We use the multicolored pens to write for all to see and keep track of our new visitors on Clustr Map.
With software such as Graph Club, on the board students can drag their own marker (birthday cake, pet, vacation spot, pizza....) for the many graphs we create during the year. Students take turns typing the "story" that explains the graph with SMARTBoard's on-screen keyboard.
With Inspiration software students use the board to create graphic organizers for writing activities. they can touch the board and use pens for brainstorming ideas. See last year's 4th grade students in this activity on this video
For reviewing math facts, Kidspiration and the SMARTBoard make an efficient pair. One example: A student chooses a number for the center and we pull 10 shapes favorite shapes/images around it. The student then uses a pen and writes in the shapes the multiples of the center number with a SMARTBoard pen tool. THEN you edit/select all, you can change all the shapes - to another fun shape of choice (for example all sun shapes to all star shapes in a jiffy. We discovered how to do this in my after-school tutorial classes- they all love to practice math facts this way. It works with other operations and fact families too.
The new BETA interactive tools are very cool for creating lessons for any subject - check these out on the SMARTtech website. I created graphing lessons while experimenting with these tools. These are new and keeping me busy and motivated to do more.
Interactive boards are well worth every cent for keeping my teaching fresh and students engaged.
I'm with you Torsten! I start thinking how many class sets of good literature I could buy for $3,000... That said, I think they are very handy for interactive work, such as designing page layouts for a newspaper (recent project). You can move things around, reshape, revert to earlier views... So going beyond making things visible (smartboards or any old projection), making things malleable seems like the real benefit.

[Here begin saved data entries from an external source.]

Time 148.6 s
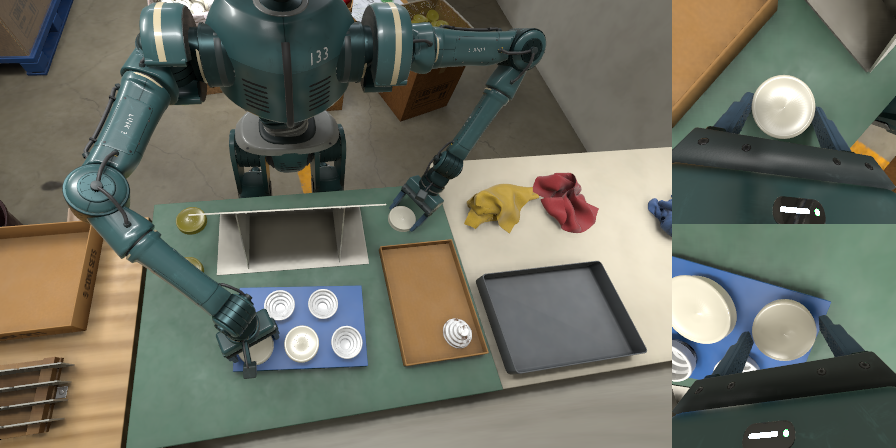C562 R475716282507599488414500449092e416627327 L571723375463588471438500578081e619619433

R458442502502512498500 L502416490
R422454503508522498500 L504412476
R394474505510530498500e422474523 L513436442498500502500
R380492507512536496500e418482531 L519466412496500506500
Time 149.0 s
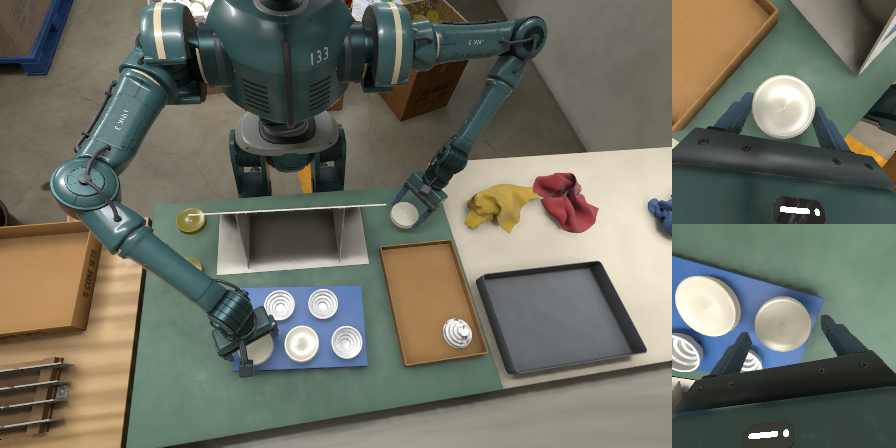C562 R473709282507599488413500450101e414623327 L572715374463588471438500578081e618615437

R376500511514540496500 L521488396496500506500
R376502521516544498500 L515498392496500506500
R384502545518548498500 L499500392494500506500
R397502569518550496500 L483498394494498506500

I am also questioning the use of interactive whiteboards in classrooms. If money was not an issue, I would think it would be great to add. Since money IS an issue, I question whether this is where we want to spend our funds for equipment and professional development and teachers' time. If our vision if for problem based learning where students work in collaborative groups to solve messy questions, there will be much much less direct instruction to the whole group. Are we better off spending monies on computers in the classrooms so students have quick access to resources as they work on solving their messy problems?